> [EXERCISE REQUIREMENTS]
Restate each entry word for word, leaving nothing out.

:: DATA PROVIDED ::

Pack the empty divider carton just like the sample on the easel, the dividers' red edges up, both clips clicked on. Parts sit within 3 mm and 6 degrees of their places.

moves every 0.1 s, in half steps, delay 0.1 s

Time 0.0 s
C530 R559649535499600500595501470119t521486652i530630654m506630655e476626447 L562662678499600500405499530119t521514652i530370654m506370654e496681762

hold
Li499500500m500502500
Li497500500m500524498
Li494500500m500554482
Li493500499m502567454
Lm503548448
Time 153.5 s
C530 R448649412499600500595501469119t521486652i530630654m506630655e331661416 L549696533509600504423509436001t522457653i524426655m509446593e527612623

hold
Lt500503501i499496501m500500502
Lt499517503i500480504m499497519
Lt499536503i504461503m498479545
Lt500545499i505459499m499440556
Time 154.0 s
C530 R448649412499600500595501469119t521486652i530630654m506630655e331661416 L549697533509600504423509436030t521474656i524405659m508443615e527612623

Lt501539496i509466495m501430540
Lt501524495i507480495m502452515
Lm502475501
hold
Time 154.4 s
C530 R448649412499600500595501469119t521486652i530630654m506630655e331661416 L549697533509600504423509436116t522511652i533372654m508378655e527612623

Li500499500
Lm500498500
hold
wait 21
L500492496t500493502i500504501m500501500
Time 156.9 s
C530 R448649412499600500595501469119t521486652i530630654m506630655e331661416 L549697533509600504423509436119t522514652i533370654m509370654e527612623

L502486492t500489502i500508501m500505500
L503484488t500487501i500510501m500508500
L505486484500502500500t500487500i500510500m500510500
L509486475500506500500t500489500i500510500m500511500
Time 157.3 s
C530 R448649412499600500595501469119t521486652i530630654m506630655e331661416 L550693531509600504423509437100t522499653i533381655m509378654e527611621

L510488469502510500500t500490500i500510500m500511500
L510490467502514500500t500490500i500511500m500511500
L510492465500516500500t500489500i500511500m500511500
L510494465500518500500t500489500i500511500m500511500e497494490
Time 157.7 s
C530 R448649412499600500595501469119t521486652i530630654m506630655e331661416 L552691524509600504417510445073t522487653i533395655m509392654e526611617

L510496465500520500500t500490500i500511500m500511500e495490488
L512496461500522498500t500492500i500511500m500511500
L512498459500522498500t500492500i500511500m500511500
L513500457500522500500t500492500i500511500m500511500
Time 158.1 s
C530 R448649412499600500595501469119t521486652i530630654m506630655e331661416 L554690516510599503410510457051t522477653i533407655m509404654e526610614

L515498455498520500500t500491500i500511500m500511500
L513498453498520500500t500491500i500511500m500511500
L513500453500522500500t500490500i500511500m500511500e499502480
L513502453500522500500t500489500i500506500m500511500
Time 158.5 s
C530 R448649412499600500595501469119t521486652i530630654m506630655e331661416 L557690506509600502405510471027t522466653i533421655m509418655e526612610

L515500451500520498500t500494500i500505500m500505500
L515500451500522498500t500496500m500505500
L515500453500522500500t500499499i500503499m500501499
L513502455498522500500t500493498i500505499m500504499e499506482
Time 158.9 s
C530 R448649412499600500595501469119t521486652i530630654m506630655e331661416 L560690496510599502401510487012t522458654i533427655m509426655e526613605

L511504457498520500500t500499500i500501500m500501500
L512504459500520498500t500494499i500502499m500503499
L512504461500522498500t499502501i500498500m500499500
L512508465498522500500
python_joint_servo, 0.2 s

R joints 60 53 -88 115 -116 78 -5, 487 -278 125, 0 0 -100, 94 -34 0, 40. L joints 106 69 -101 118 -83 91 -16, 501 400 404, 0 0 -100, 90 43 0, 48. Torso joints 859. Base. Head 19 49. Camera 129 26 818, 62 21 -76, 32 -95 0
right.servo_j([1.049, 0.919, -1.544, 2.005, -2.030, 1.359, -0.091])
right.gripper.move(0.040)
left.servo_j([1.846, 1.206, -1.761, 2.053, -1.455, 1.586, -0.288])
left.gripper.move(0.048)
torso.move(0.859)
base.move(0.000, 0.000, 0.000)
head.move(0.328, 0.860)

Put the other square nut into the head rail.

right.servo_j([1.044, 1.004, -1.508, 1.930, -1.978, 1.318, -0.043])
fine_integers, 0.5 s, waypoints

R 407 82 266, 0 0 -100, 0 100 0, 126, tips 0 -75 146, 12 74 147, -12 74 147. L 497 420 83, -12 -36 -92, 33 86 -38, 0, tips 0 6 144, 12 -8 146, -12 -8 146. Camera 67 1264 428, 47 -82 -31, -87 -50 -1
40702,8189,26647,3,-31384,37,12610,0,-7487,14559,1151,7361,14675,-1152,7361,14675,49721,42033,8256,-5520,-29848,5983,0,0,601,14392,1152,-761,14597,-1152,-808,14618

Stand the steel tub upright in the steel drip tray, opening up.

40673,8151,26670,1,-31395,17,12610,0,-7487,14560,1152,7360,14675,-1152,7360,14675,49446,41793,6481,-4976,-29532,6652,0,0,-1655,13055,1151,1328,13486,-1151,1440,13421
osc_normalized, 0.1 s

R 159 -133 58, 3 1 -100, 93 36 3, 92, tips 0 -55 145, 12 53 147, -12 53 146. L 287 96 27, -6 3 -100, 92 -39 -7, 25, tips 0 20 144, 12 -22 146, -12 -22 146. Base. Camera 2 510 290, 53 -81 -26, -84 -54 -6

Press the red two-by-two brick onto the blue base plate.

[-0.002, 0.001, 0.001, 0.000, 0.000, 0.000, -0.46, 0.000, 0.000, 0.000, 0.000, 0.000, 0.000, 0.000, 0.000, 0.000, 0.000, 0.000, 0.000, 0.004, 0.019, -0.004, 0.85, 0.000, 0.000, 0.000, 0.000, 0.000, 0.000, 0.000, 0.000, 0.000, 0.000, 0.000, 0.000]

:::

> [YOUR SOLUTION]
Pack the empty divider carton just like the sample on the easel, the dividers' red edges up, both clips clicked on. Parts sit within 3 mm and 6 degrees of their places.

moves every 0.1 s, in half steps, delay 0.1 s

Time 0.0 s
C530 R559649535499600500595501470119t521486652i530630654m506630655e476626447 L562662678499600500405499530119t521514652i530370654m506370654e496681762

hold
Li499500500m500502500
Li497500500m500524498
Li494500500m500554482
Li493500499m502567454
Lm503548448
Time 153.5 s
C530 R448649412499600500595501469119t521486652i530630654m506630655e331661416 L549696533509600504423509436001t522457653i524426655m509446593e527612623

hold
Lt500503501i499496501m500500502
Lt499517503i500480504m499497519
Lt499536503i504461503m498479545
Lt500545499i505459499m499440556
Time 154.0 s
C530 R448649412499600500595501469119t521486652i530630654m506630655e331661416 L549697533509600504423509436030t521474656i524405659m508443615e527612623

Lt501539496i509466495m501430540
Lt501524495i507480495m502452515
Lm502475501
hold
Time 154.4 s
C530 R448649412499600500595501469119t521486652i530630654m506630655e331661416 L549697533509600504423509436116t522511652i533372654m508378655e527612623

Li500499500
Lm500498500
hold
wait 21
L500492496t500493502i500504501m500501500
Time 156.9 s
C530 R448649412499600500595501469119t521486652i530630654m506630655e331661416 L549697533509600504423509436119t522514652i533370654m509370654e527612623

L502486492t500489502i500508501m500505500
L503484488t500487501i500510501m500508500
L505486484500502500500t500487500i500510500m500510500
L509486475500506500500t500489500i500510500m500511500
Time 157.3 s
C530 R448649412499600500595501469119t521486652i530630654m506630655e331661416 L550693531509600504423509437100t522499653i533381655m509378654e527611621

L510488469502510500500t500490500i500510500m500511500
L510490467502514500500t500490500i500511500m500511500
L510492465500516500500t500489500i500511500m500511500
L510494465500518500500t500489500i500511500m500511500e497494490
Time 157.7 s
C530 R448649412499600500595501469119t521486652i530630654m506630655e331661416 L552691524509600504417510445073t522487653i533395655m509392654e526611617

L510496465500520500500t500490500i500511500m500511500e495490488
L512496461500522498500t500492500i500511500m500511500
L512498459500522498500t500492500i500511500m500511500
L513500457500522500500t500492500i500511500m500511500
Time 158.1 s
C530 R448649412499600500595501469119t521486652i530630654m506630655e331661416 L554690516510599503410510457051t522477653i533407655m509404654e526610614

L515498455498520500500t500491500i500511500m500511500
L513498453498520500500t500491500i500511500m500511500
L513500453500522500500t500490500i500511500m500511500e499502480
L513502453500522500500t500489500i500506500m500511500
Time 158.5 s
C530 R448649412499600500595501469119t521486652i530630654m506630655e331661416 L557690506509600502405510471027t522466653i533421655m509418655e526612610

L515500451500520498500t500494500i500505500m500505500
L515500451500522498500t500496500m500505500
L515500453500522500500t500499499i500503499m500501499
L513502455498522500500t500493498i500505499m500504499e499506482
Time 158.9 s
C530 R448649412499600500595501469119t521486652i530630654m506630655e331661416 L560690496510599502401510487012t522458654i533427655m509426655e526613605

L511504457498520500500t500499500i500501500m500501500
L512504459500520498500t500494499i500502499m500503499
L512504461500522498500t499502501i500498500m500499500
L512508465498522500500
python_joint_servo, 0.2 s

R joints 60 53 -88 115 -116 78 -5, 487 -278 125, 0 0 -100, 94 -34 0, 40. L joints 106 69 -101 118 -83 91 -16, 501 400 404, 0 0 -100, 90 43 0, 48. Torso joints 859. Base. Head 19 49. Camera 129 26 818, 62 21 -76, 32 -95 0
right.servo_j([1.049, 0.919, -1.544, 2.005, -2.030, 1.359, -0.091])
right.gripper.move(0.040)
left.servo_j([1.846, 1.206, -1.761, 2.053, -1.455, 1.586, -0.288])
left.gripper.move(0.048)
torso.move(0.859)
base.move(0.000, 0.000, 0.000)
head.move(0.328, 0.860)

Put the other square nut into the head rail.

right.servo_j([1.044, 1.004, -1.508, 1.930, -1.978, 1.318, -0.043])
fine_integers, 0.5 s, waypoints

R 407 82 266, 0 0 -100, 0 100 0, 126, tips 0 -75 146, 12 74 147, -12 74 147. L 497 420 83, -12 -36 -92, 33 86 -38, 0, tips 0 6 144, 12 -8 146, -12 -8 146. Camera 67 1264 428, 47 -82 -31, -87 -50 -1
40702,8189,26647,3,-31384,37,12610,0,-7487,14559,1151,7361,14675,-1152,7361,14675,49721,42033,8256,-5520,-29848,5983,0,0,601,14392,1152,-761,14597,-1152,-808,14618

Stand the steel tub upright in the steel drip tray, opening up.

40673,8151,26670,1,-31395,17,12610,0,-7487,14560,1152,7360,14675,-1152,7360,14675,49446,41793,6481,-4976,-29532,6652,0,0,-1655,13055,1151,1328,13486,-1151,1440,13421
osc_normalized, 0.1 s

R 159 -133 58, 3 1 -100, 93 36 3, 92, tips 0 -55 145, 12 53 147, -12 53 146. L 287 96 27, -6 3 -100, 92 -39 -7, 25, tips 0 20 144, 12 -22 146, -12 -22 146. Base. Camera 2 510 290, 53 -81 -26, -84 -54 -6

Press the red two-by-two brick onto the blue base plate.

[-0.002, 0.001, 0.001, 0.000, 0.000, 0.000, -0.46, 0.000, 0.000, 0.000, 0.000, 0.000, 0.000, 0.000, 0.000, 0.000, 0.000, 0.000, 0.000, 0.004, 0.019, -0.004, 0.85, 0.000, 0.000, 0.000, 0.000, 0.000, 0.000, 0.000, 0.000, 0.000, 0.000, 0.000, 0.000]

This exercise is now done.